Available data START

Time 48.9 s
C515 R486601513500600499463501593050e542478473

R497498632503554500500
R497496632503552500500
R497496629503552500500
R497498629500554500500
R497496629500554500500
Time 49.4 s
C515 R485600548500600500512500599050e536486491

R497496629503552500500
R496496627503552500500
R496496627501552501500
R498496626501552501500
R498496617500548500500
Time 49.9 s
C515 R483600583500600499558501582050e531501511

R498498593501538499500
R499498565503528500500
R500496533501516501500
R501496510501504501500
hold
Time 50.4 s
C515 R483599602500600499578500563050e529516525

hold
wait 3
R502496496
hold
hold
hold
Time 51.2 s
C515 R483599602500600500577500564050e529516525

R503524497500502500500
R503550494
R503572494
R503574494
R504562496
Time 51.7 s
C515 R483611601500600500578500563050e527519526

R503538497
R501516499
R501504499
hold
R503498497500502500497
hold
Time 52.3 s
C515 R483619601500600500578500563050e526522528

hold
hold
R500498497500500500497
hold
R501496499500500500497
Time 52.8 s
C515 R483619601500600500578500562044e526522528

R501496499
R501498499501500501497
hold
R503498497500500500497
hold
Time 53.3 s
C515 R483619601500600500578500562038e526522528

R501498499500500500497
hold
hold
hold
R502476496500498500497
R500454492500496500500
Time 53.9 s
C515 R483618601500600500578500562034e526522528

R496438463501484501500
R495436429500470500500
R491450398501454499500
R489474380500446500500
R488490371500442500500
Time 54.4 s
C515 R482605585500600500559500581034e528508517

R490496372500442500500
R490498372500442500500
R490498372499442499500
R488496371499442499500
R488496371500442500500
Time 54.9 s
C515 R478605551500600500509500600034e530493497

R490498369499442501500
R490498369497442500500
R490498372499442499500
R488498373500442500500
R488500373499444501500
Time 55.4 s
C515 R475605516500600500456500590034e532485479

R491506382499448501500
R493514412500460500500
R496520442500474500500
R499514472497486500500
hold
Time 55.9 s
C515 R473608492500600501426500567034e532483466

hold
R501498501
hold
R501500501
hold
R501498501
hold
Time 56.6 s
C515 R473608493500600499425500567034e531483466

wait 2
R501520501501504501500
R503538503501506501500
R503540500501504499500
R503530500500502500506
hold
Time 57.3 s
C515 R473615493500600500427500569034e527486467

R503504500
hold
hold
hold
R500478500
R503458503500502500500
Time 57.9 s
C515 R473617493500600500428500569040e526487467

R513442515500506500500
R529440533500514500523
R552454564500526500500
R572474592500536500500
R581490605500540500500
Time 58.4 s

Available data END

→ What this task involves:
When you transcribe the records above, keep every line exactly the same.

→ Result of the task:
Time 48.9 s
C515 R486601513500600499463501593050e542478473

R497498632503554500500
R497496632503552500500
R497496629503552500500
R497498629500554500500
R497496629500554500500
Time 49.4 s
C515 R485600548500600500512500599050e536486491

R497496629503552500500
R496496627503552500500
R496496627501552501500
R498496626501552501500
R498496617500548500500
Time 49.9 s
C515 R483600583500600499558501582050e531501511

R498498593501538499500
R499498565503528500500
R500496533501516501500
R501496510501504501500
hold
Time 50.4 s
C515 R483599602500600499578500563050e529516525

hold
wait 3
R502496496
hold
hold
hold
Time 51.2 s
C515 R483599602500600500577500564050e529516525

R503524497500502500500
R503550494
R503572494
R503574494
R504562496
Time 51.7 s
C515 R483611601500600500578500563050e527519526

R503538497
R501516499
R501504499
hold
R503498497500502500497
hold
Time 52.3 s
C515 R483619601500600500578500563050e526522528

hold
hold
R500498497500500500497
hold
R501496499500500500497
Time 52.8 s
C515 R483619601500600500578500562044e526522528

R501496499
R501498499501500501497
hold
R503498497500500500497
hold
Time 53.3 s
C515 R483619601500600500578500562038e526522528

R501498499500500500497
hold
hold
hold
R502476496500498500497
R500454492500496500500
Time 53.9 s
C515 R483618601500600500578500562034e526522528

R496438463501484501500
R495436429500470500500
R491450398501454499500
R489474380500446500500
R488490371500442500500
Time 54.4 s
C515 R482605585500600500559500581034e528508517

R490496372500442500500
R490498372500442500500
R490498372499442499500
R488496371499442499500
R488496371500442500500
Time 54.9 s
C515 R478605551500600500509500600034e530493497

R490498369499442501500
R490498369497442500500
R490498372499442499500
R488498373500442500500
R488500373499444501500
Time 55.4 s
C515 R475605516500600500456500590034e532485479

R491506382499448501500
R493514412500460500500
R496520442500474500500
R499514472497486500500
hold
Time 55.9 s
C515 R473608492500600501426500567034e532483466

hold
R501498501
hold
R501500501
hold
R501498501
hold
Time 56.6 s
C515 R473608493500600499425500567034e531483466

wait 2
R501520501501504501500
R503538503501506501500
R503540500501504499500
R503530500500502500506
hold
Time 57.3 s
C515 R473615493500600500427500569034e527486467

R503504500
hold
hold
hold
R500478500
R503458503500502500500
Time 57.9 s
C515 R473617493500600500428500569040e526487467

R513442515500506500500
R529440533500514500523
R552454564500526500500
R572474592500536500500
R581490605500540500500
Time 58.4 s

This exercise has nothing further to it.